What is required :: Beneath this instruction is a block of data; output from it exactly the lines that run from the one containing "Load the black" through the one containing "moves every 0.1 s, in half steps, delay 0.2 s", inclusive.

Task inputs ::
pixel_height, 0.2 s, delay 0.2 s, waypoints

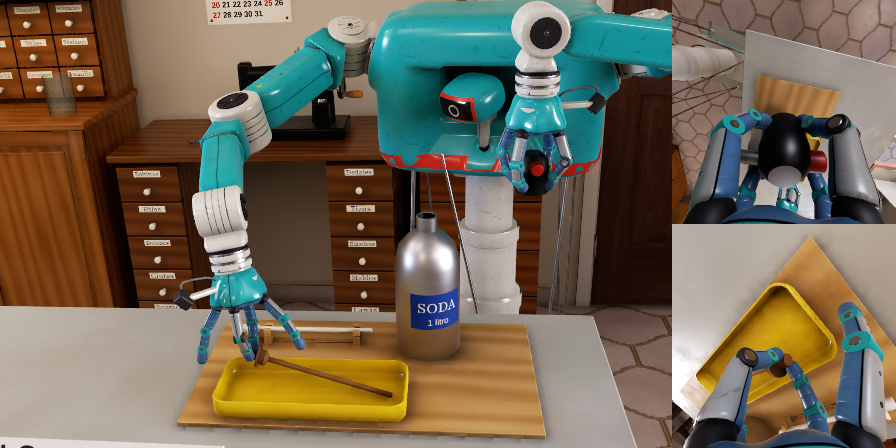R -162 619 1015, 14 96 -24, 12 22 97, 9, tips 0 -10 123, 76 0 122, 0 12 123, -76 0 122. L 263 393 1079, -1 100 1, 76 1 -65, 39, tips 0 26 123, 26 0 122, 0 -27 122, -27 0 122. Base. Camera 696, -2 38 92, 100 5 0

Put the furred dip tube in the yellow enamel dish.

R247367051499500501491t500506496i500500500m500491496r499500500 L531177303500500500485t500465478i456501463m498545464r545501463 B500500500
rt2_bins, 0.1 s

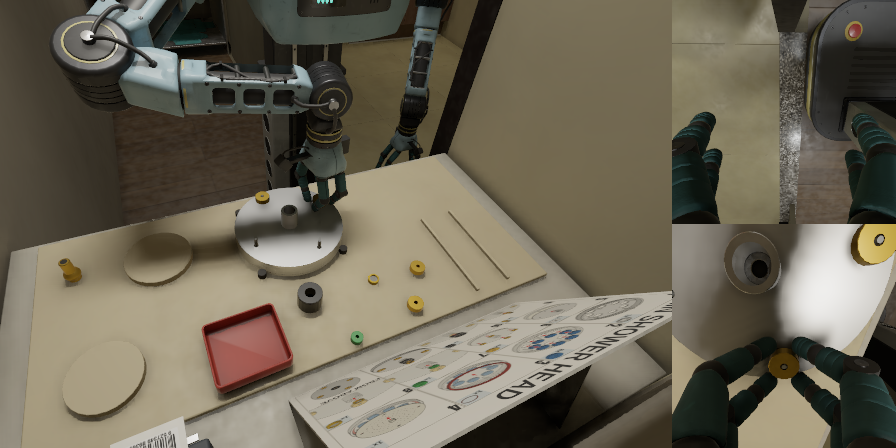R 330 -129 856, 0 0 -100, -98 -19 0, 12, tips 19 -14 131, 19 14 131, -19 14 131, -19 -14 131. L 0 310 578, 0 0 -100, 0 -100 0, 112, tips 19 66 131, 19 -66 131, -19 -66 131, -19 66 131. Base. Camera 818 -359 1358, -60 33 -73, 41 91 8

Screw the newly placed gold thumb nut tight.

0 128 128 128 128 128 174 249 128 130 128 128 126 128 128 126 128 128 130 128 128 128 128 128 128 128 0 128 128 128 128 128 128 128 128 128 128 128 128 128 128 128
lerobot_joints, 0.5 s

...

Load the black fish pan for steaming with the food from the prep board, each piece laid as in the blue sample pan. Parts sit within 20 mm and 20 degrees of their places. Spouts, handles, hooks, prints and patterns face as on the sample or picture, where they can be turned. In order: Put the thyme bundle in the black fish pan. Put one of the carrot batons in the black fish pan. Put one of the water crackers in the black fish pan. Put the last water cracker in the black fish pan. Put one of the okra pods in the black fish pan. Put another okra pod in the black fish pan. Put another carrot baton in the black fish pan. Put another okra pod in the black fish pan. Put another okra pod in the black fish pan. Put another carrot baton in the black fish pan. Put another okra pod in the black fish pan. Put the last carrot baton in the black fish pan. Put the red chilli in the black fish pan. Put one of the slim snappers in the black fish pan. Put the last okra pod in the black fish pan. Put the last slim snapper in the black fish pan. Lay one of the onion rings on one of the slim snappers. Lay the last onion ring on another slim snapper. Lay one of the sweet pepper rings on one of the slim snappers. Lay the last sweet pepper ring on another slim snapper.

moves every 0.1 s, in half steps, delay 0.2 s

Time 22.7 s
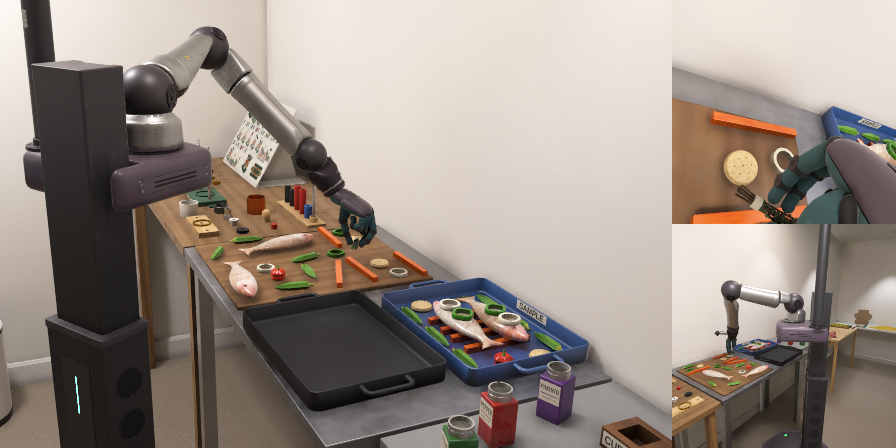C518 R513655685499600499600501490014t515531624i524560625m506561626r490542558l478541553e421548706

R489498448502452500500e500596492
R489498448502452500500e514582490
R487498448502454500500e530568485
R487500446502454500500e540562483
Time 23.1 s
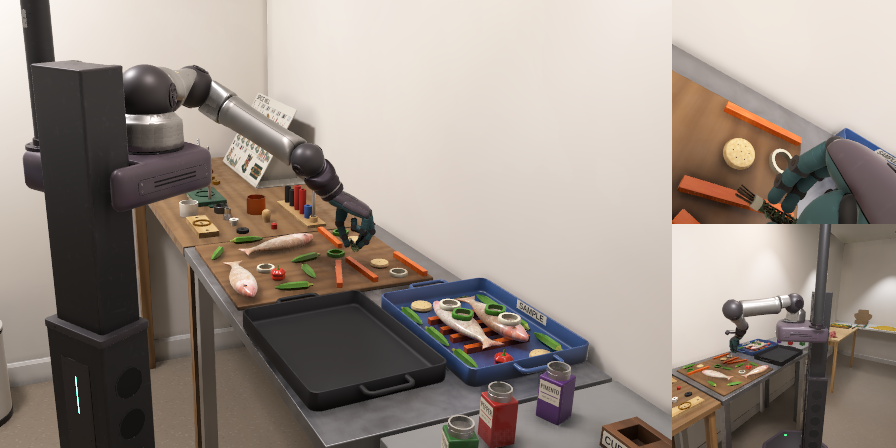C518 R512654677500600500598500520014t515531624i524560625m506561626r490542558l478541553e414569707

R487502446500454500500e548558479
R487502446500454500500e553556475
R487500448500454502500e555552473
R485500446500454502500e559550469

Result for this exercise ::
Load the black fish pan for steaming with the food from the prep board, each piece laid as in the blue sample pan. Parts sit within 20 mm and 20 degrees of their places. Spouts, handles, hooks, prints and patterns face as on the sample or picture, where they can be turned. In order: Put the thyme bundle in the black fish pan. Put one of the carrot batons in the black fish pan. Put one of the water crackers in the black fish pan. Put the last water cracker in the black fish pan. Put one of the okra pods in the black fish pan. Put another okra pod in the black fish pan. Put another carrot baton in the black fish pan. Put another okra pod in the black fish pan. Put another okra pod in the black fish pan. Put another carrot baton in the black fish pan. Put another okra pod in the black fish pan. Put the last carrot baton in the black fish pan. Put the red chilli in the black fish pan. Put one of the slim snappers in the black fish pan. Put the last okra pod in the black fish pan. Put the last slim snapper in the black fish pan. Lay one of the onion rings on one of the slim snappers. Lay the last onion ring on another slim snapper. Lay one of the sweet pepper rings on one of the slim snappers. Lay the last sweet pepper ring on another slim snapper.

moves every 0.1 s, in half steps, delay 0.2 s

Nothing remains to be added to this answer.